中野三敏先生が逝去された。三鷹の禅林寺で、通夜と葬儀は行われた。森鷗外と太宰治の墓のあるお寺である。通夜のあとの席で、可愛いお孫さんが促されてスピーチをされた。「おじいちゃんは、ぼくをよくくすぐるんだけど、くすぐっているおじいちゃんの方がいつも笑ってた」。目に浮かぶ光景、先生のお孫さんへの愛情がこれ以上ないほどよく表現されていた。
 何人かの教え子が弔辞を読んだ。ロバート・キャンベルさんは、中野先生の声が、最近弱々しく、発声が辛そうだったことから語り、朗々と通るお声を聞けなくなることが悲しいと結んだ。川平敏文さんは、先生の後継者としての責任の重さを受け止め、ご家族の介護にも謝辞を述べた。そして宮崎修多さんは、門下生にも促し、「仰げば尊し」を、切々と歌った。

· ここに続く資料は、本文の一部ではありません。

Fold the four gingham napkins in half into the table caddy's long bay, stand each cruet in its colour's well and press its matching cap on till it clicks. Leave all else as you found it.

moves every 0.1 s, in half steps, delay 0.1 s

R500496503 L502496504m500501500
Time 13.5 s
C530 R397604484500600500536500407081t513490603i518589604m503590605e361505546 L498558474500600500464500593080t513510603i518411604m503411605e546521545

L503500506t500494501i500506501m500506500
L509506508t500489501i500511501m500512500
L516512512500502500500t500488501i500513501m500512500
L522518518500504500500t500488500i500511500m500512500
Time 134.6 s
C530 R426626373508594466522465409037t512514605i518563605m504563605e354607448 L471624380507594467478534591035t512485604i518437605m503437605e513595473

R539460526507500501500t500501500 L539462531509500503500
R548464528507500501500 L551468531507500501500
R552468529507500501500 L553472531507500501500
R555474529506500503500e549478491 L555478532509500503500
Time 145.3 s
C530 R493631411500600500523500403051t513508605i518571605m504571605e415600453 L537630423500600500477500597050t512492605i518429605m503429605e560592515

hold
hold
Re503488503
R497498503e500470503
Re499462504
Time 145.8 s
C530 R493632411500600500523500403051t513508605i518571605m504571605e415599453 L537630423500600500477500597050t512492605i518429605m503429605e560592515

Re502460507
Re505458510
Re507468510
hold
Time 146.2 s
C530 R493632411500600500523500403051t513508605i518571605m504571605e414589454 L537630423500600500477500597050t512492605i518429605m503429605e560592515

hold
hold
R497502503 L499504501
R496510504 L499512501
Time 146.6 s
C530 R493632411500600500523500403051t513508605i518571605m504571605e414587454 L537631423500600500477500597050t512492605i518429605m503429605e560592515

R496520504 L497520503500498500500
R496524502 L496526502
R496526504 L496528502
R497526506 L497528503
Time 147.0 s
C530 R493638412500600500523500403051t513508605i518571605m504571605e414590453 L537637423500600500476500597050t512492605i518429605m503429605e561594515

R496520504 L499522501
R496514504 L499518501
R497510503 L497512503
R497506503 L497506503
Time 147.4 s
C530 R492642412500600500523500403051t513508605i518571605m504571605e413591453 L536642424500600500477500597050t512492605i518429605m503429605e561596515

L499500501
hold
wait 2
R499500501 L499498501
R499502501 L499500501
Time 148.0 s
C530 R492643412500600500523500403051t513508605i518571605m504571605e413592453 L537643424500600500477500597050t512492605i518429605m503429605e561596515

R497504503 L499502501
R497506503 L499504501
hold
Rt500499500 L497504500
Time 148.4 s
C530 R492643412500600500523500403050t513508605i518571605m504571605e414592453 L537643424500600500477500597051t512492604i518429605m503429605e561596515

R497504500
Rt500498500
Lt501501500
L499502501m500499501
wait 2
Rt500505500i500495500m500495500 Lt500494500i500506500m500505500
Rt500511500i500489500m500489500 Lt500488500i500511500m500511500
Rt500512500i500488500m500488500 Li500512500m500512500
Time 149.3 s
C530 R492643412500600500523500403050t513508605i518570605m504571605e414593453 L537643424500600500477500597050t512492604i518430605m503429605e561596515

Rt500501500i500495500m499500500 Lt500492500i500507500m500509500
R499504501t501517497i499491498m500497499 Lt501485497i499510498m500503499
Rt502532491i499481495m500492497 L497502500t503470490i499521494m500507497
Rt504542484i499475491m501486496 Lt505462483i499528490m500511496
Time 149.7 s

 多くの門下生を育てられた中野三敏先生。教え子一人一人の性格やセンスを観察し、適切にアドバイスを送り、叱り、放任すべき時は放任された。振り返ると、それはあまりにもお見事であった。私はそのことへの感謝をお別れの言葉とした。
 みんなよく叱られてたよね、と野辺送りの場でも、盛り上がった。中野先生は柔和で優しいイメージがあるが、ここぞという時にきちんと叱って下さる先生だった。なかなか真似できない。
 教え子だけではない。中野先生を慕い、教えを乞う研究者はとても多い。先生は、惜しげもなく、ご蔵書を貸し与え、知見を伝えられ、ご自宅に招かれて本をお見せになることもあった。とくに若い研究者には、懇切であられた。
 先生は、「人好き」で、どんな人にも面白いところを見つけて、その人の居場所を作ってくれるようなところがある。社会常識的にはちょっとどうかなあというような言動をする人に対しても、寛容で、面白がり、排除しないのである。先生の真骨頂である「畸人」の伝記も先生の「人好き」が原点だ。
 先生を囲む食事会はいつも楽しかった。なぜだろう。誰かの話をしているのだが、ほとんどの場合、その人の面白いところを愉快そうに、愛情をこめて話されるのである。だから、その場は温かくなる。研究会が終わっての夕食会に、「今日は僕もいこう」とおっしゃると、みんな大喜びだったのだ。
 もう一度、そういう日が来ないかなあ、と思っていた。でも来なかった。誰かが「重しがなくなる」と言った。